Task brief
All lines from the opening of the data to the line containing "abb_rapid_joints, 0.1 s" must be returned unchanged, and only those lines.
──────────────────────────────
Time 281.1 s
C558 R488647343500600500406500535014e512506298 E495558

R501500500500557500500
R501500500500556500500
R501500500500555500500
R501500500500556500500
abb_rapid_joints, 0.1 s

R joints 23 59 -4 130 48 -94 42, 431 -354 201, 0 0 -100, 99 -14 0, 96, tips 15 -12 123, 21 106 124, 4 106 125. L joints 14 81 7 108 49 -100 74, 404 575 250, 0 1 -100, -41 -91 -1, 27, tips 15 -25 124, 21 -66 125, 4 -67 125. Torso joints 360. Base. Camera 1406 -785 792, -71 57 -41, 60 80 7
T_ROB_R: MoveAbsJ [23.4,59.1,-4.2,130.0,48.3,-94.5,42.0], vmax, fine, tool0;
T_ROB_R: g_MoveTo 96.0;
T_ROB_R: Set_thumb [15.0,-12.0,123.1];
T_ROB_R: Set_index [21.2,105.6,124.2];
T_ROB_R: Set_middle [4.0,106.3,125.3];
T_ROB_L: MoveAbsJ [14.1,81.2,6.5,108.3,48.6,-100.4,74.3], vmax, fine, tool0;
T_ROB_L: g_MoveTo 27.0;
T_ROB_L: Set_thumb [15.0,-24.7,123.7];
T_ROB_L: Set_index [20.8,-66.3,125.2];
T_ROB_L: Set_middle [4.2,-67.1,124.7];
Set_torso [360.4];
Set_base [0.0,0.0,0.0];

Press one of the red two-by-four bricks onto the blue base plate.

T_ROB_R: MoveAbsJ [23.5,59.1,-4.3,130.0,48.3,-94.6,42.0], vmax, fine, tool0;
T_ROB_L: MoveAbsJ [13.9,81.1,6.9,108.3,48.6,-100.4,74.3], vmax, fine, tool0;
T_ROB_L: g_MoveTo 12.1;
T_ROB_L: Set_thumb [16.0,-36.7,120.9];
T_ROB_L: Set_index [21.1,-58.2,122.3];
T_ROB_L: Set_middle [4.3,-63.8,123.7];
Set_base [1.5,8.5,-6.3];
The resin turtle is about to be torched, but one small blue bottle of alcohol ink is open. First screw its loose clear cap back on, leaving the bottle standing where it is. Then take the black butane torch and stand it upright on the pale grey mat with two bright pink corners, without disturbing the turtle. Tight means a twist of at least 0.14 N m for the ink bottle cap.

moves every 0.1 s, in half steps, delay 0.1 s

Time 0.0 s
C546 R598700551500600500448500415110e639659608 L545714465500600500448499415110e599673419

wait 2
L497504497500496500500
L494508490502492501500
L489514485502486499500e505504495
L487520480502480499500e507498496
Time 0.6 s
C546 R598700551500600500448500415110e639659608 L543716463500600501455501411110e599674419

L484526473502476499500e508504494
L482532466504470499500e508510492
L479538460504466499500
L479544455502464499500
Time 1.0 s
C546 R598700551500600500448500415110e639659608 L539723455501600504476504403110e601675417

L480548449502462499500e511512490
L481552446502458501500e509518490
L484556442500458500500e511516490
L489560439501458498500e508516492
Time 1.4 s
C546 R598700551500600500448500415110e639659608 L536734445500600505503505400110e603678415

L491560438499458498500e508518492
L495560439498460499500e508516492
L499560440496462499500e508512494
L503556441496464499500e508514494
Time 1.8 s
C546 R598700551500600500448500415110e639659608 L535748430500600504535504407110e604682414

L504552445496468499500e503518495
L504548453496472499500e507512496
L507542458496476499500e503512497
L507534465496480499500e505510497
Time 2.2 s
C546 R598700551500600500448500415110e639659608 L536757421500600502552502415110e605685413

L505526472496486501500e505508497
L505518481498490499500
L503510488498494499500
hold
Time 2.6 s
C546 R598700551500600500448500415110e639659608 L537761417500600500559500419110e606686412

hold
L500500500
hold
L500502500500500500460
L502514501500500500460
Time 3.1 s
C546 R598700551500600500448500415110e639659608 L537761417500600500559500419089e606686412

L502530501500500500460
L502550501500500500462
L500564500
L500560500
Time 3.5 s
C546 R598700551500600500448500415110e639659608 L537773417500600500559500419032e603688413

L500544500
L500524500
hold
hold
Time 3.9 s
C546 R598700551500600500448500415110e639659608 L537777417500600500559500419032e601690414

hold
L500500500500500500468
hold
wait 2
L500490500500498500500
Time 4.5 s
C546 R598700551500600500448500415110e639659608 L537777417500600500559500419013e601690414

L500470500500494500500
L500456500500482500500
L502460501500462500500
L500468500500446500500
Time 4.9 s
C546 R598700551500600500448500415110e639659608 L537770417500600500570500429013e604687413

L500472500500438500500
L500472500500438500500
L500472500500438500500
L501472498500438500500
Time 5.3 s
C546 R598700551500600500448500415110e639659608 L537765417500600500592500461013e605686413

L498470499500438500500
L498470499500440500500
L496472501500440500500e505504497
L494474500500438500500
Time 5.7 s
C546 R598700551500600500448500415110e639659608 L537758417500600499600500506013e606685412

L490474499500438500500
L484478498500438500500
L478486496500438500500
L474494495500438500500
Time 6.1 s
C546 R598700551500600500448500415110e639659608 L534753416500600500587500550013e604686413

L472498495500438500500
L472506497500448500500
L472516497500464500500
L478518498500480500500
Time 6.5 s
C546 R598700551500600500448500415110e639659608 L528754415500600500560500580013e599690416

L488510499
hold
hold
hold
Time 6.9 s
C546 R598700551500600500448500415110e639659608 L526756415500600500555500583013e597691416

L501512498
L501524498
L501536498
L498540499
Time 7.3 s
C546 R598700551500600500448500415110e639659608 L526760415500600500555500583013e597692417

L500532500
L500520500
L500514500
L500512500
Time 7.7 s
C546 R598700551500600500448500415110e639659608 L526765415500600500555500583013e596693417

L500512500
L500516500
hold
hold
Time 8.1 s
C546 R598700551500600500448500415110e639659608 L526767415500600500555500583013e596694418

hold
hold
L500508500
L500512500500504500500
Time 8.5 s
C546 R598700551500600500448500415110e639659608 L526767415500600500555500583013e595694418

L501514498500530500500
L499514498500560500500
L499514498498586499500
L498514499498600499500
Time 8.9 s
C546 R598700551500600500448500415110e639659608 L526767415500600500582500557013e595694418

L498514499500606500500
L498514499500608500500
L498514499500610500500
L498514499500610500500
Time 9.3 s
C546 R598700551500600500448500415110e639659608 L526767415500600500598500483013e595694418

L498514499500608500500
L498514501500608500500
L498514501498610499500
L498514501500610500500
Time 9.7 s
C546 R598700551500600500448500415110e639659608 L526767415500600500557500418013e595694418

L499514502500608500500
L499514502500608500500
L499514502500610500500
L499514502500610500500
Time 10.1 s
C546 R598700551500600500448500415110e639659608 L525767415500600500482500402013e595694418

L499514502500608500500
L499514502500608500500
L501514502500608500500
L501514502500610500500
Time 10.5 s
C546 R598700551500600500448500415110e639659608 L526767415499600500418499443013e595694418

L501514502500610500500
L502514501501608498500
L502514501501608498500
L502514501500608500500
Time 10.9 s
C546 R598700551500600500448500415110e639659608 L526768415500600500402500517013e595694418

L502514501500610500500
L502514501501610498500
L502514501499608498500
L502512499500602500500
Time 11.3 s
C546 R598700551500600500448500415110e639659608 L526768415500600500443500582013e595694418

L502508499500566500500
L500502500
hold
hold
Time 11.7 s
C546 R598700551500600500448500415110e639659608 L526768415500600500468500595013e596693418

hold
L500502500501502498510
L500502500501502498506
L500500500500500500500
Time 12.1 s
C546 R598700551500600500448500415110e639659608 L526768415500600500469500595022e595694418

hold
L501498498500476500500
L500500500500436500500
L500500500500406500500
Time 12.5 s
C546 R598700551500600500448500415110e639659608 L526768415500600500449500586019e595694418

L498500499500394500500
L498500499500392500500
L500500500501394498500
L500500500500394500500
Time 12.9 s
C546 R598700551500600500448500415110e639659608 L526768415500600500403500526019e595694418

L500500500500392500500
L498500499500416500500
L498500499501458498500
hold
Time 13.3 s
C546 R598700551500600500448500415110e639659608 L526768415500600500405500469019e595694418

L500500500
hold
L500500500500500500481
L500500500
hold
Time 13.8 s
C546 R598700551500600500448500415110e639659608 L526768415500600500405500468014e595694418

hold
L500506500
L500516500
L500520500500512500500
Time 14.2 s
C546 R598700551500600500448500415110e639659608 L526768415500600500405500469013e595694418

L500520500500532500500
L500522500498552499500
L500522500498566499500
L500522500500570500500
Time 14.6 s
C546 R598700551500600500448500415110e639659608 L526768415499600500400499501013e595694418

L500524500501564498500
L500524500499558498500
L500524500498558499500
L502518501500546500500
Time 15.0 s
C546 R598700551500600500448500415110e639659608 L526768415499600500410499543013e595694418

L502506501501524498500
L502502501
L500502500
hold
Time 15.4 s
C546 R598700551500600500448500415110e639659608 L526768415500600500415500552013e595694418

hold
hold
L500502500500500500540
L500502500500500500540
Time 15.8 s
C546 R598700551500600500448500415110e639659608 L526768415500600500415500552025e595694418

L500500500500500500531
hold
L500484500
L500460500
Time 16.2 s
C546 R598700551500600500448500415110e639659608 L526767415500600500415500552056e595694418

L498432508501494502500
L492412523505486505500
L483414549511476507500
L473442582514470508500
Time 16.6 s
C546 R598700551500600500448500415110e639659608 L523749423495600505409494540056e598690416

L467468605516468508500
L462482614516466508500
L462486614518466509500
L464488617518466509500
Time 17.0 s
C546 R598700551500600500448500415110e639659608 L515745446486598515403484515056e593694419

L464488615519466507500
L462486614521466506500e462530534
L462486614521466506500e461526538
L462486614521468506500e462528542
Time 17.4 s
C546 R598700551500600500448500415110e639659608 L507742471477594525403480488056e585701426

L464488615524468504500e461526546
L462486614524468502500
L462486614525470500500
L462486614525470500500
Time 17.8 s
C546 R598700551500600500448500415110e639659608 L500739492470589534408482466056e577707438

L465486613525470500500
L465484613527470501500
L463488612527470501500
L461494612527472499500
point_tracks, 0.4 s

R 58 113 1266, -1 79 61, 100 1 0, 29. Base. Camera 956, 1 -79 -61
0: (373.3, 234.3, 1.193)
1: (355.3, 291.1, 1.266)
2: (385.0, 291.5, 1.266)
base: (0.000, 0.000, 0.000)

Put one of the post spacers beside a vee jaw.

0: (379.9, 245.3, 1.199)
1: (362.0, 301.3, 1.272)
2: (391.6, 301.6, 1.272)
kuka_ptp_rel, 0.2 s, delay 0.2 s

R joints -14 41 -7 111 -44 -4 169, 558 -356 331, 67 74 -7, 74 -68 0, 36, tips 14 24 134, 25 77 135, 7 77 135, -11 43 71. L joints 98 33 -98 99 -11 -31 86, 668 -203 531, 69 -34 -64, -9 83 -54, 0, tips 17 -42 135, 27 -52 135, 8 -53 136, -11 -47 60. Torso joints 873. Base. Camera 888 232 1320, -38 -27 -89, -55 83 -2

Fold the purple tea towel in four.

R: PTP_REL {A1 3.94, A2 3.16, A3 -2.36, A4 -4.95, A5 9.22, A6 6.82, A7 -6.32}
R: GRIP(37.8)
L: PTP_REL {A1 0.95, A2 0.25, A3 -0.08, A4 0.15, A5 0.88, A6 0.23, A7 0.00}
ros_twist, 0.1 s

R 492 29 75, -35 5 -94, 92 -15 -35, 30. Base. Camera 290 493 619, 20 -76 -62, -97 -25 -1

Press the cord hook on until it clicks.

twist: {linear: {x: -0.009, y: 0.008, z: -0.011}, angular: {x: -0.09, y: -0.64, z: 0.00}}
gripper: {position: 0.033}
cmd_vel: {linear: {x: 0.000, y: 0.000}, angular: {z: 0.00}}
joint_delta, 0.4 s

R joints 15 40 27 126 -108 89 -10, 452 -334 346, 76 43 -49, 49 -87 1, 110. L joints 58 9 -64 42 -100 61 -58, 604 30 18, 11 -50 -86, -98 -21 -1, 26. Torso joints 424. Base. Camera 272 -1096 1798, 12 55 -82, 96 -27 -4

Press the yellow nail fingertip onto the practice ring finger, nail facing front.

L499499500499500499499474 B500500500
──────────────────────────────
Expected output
Time 281.1 s
C558 R488647343500600500406500535014e512506298 E495558

R501500500500557500500
R501500500500556500500
R501500500500555500500
R501500500500556500500
abb_rapid_joints, 0.1 s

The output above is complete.